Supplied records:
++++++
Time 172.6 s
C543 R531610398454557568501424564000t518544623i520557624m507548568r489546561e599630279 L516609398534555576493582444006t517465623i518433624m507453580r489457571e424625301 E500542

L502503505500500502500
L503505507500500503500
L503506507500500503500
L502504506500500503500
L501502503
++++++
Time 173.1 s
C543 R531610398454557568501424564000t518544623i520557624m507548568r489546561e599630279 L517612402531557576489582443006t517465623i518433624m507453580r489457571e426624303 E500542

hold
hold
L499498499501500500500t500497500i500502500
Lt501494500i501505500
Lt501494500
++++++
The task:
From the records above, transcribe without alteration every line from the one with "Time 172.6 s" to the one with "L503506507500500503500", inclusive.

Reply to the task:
Time 172.6 s
C543 R531610398454557568501424564000t518544623i520557624m507548568r489546561e599630279 L516609398534555576493582444006t517465623i518433624m507453580r489457571e424625301 E500542

L502503505500500502500
L503505507500500503500
L503506507500500503500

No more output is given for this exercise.